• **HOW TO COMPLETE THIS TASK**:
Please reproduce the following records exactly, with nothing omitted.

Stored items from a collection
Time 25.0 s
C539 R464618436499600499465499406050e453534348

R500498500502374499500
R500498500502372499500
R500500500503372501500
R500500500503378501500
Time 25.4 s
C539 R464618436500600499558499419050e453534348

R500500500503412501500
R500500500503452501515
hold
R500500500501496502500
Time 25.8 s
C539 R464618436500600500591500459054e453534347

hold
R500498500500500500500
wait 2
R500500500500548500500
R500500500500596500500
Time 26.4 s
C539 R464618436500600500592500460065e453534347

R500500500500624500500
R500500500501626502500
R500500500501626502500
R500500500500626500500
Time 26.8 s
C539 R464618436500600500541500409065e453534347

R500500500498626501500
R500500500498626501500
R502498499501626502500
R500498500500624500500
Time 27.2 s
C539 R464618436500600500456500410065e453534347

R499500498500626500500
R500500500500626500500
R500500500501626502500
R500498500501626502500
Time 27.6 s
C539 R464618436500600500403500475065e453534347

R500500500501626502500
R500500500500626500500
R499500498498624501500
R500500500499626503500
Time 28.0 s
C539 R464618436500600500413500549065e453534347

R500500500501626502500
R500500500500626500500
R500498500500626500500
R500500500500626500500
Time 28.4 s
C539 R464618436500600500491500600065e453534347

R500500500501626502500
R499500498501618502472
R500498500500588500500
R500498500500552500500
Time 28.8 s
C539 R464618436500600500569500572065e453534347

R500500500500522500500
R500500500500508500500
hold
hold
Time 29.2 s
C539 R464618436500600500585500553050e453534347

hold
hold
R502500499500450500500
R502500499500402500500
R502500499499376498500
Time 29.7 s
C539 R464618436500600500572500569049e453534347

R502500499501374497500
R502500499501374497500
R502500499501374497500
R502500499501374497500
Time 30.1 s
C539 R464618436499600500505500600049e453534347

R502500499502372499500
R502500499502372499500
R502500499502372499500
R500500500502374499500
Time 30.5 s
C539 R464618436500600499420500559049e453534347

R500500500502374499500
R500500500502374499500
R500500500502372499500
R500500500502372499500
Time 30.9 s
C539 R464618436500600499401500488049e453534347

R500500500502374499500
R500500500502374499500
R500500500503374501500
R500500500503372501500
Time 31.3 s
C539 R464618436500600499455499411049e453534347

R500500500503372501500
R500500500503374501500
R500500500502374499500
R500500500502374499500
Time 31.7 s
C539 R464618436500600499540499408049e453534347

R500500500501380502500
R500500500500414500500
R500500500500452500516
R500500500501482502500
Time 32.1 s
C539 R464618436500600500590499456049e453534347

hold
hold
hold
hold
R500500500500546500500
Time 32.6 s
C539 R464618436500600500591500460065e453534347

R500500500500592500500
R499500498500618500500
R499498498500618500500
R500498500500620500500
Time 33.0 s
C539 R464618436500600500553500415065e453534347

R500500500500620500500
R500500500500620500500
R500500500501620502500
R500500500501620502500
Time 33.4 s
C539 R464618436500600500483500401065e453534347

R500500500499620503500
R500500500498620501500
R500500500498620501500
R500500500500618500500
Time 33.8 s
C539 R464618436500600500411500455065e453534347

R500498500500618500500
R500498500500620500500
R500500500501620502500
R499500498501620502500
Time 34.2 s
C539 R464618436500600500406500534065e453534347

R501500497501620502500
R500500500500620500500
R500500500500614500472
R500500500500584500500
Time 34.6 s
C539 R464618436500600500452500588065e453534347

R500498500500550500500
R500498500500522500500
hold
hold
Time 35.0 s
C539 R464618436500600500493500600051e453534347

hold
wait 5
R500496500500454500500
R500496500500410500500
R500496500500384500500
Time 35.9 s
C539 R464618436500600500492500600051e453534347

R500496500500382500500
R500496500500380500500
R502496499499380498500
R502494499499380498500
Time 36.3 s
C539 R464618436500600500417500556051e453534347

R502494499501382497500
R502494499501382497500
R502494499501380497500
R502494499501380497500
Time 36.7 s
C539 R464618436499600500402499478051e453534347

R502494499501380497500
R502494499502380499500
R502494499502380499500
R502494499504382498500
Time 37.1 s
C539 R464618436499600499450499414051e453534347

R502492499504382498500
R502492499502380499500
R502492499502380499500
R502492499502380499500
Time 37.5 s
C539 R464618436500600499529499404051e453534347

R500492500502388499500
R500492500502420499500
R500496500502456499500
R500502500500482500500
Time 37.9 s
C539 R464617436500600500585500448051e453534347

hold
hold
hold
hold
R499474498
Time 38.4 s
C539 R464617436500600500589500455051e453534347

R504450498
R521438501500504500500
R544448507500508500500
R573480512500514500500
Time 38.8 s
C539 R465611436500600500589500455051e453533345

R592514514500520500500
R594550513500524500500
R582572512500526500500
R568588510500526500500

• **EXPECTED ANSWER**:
Time 25.0 s
C539 R464618436499600499465499406050e453534348

R500498500502374499500
R500498500502372499500
R500500500503372501500
R500500500503378501500
Time 25.4 s
C539 R464618436500600499558499419050e453534348

R500500500503412501500
R500500500503452501515
hold
R500500500501496502500
Time 25.8 s
C539 R464618436500600500591500459054e453534347

hold
R500498500500500500500
wait 2
R500500500500548500500
R500500500500596500500
Time 26.4 s
C539 R464618436500600500592500460065e453534347

R500500500500624500500
R500500500501626502500
R500500500501626502500
R500500500500626500500
Time 26.8 s
C539 R464618436500600500541500409065e453534347

R500500500498626501500
R500500500498626501500
R502498499501626502500
R500498500500624500500
Time 27.2 s
C539 R464618436500600500456500410065e453534347

R499500498500626500500
R500500500500626500500
R500500500501626502500
R500498500501626502500
Time 27.6 s
C539 R464618436500600500403500475065e453534347

R500500500501626502500
R500500500500626500500
R499500498498624501500
R500500500499626503500
Time 28.0 s
C539 R464618436500600500413500549065e453534347

R500500500501626502500
R500500500500626500500
R500498500500626500500
R500500500500626500500
Time 28.4 s
C539 R464618436500600500491500600065e453534347

R500500500501626502500
R499500498501618502472
R500498500500588500500
R500498500500552500500
Time 28.8 s
C539 R464618436500600500569500572065e453534347

R500500500500522500500
R500500500500508500500
hold
hold
Time 29.2 s
C539 R464618436500600500585500553050e453534347

hold
hold
R502500499500450500500
R502500499500402500500
R502500499499376498500
Time 29.7 s
C539 R464618436500600500572500569049e453534347

R502500499501374497500
R502500499501374497500
R502500499501374497500
R502500499501374497500
Time 30.1 s
C539 R464618436499600500505500600049e453534347

R502500499502372499500
R502500499502372499500
R502500499502372499500
R500500500502374499500
Time 30.5 s
C539 R464618436500600499420500559049e453534347

R500500500502374499500
R500500500502374499500
R500500500502372499500
R500500500502372499500
Time 30.9 s
C539 R464618436500600499401500488049e453534347

R500500500502374499500
R500500500502374499500
R500500500503374501500
R500500500503372501500
Time 31.3 s
C539 R464618436500600499455499411049e453534347

R500500500503372501500
R500500500503374501500
R500500500502374499500
R500500500502374499500
Time 31.7 s
C539 R464618436500600499540499408049e453534347

R500500500501380502500
R500500500500414500500
R500500500500452500516
R500500500501482502500
Time 32.1 s
C539 R464618436500600500590499456049e453534347

hold
hold
hold
hold
R500500500500546500500
Time 32.6 s
C539 R464618436500600500591500460065e453534347

R500500500500592500500
R499500498500618500500
R499498498500618500500
R500498500500620500500
Time 33.0 s
C539 R464618436500600500553500415065e453534347

R500500500500620500500
R500500500500620500500
R500500500501620502500
R500500500501620502500
Time 33.4 s
C539 R464618436500600500483500401065e453534347

R500500500499620503500
R500500500498620501500
R500500500498620501500
R500500500500618500500
Time 33.8 s
C539 R464618436500600500411500455065e453534347

R500498500500618500500
R500498500500620500500
R500500500501620502500
R499500498501620502500
Time 34.2 s
C539 R464618436500600500406500534065e453534347

R501500497501620502500
R500500500500620500500
R500500500500614500472
R500500500500584500500
Time 34.6 s
C539 R464618436500600500452500588065e453534347

R500498500500550500500
R500498500500522500500
hold
hold
Time 35.0 s
C539 R464618436500600500493500600051e453534347

hold
wait 5
R500496500500454500500
R500496500500410500500
R500496500500384500500
Time 35.9 s
C539 R464618436500600500492500600051e453534347

R500496500500382500500
R500496500500380500500
R502496499499380498500
R502494499499380498500
Time 36.3 s
C539 R464618436500600500417500556051e453534347

R502494499501382497500
R502494499501382497500
R502494499501380497500
R502494499501380497500
Time 36.7 s
C539 R464618436499600500402499478051e453534347

R502494499501380497500
R502494499502380499500
R502494499502380499500
R502494499504382498500
Time 37.1 s
C539 R464618436499600499450499414051e453534347

R502492499504382498500
R502492499502380499500
R502492499502380499500
R502492499502380499500
Time 37.5 s
C539 R464618436500600499529499404051e453534347

R500492500502388499500
R500492500502420499500
R500496500502456499500
R500502500500482500500
Time 37.9 s
C539 R464617436500600500585500448051e453534347

hold
hold
hold
hold
R499474498
Time 38.4 s
C539 R464617436500600500589500455051e453534347

R504450498
R521438501500504500500
R544448507500508500500
R573480512500514500500
Time 38.8 s
C539 R465611436500600500589500455051e453533345

R592514514500520500500
R594550513500524500500
R582572512500526500500
R568588510500526500500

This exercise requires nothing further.